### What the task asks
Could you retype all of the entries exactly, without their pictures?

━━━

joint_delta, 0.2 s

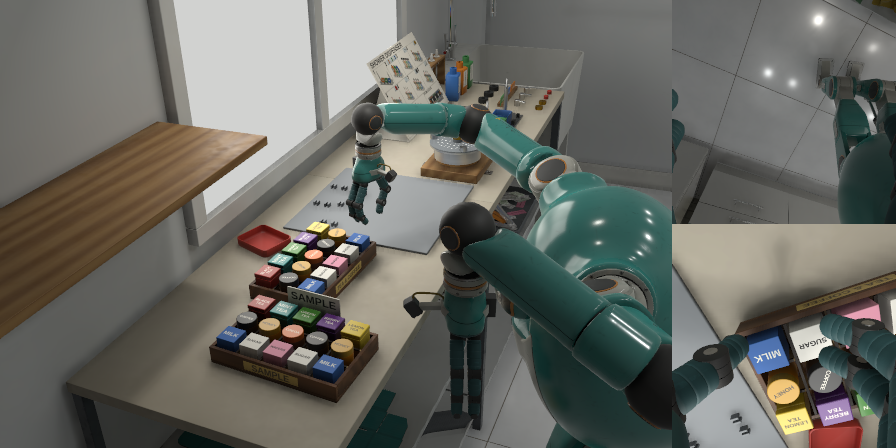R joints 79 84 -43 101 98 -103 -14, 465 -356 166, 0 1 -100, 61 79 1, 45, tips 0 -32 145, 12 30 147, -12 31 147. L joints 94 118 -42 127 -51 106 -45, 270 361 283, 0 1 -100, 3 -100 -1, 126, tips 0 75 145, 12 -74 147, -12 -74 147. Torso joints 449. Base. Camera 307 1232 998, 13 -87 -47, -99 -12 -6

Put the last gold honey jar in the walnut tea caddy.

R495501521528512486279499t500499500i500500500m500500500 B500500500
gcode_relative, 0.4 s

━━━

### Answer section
joint_delta, 0.2 s

R joints 79 84 -43 101 98 -103 -14, 465 -356 166, 0 1 -100, 61 79 1, 45, tips 0 -32 145, 12 30 147, -12 31 147. L joints 94 118 -42 127 -51 106 -45, 270 361 283, 0 1 -100, 3 -100 -1, 126, tips 0 75 145, 12 -74 147, -12 -74 147. Torso joints 449. Base. Camera 307 1232 998, 13 -87 -47, -99 -12 -6

Put the last gold honey jar in the walnut tea caddy.

R495501521528512486279499t500499500i500500500m500500500 B500500500
gcode_relative, 0.4 s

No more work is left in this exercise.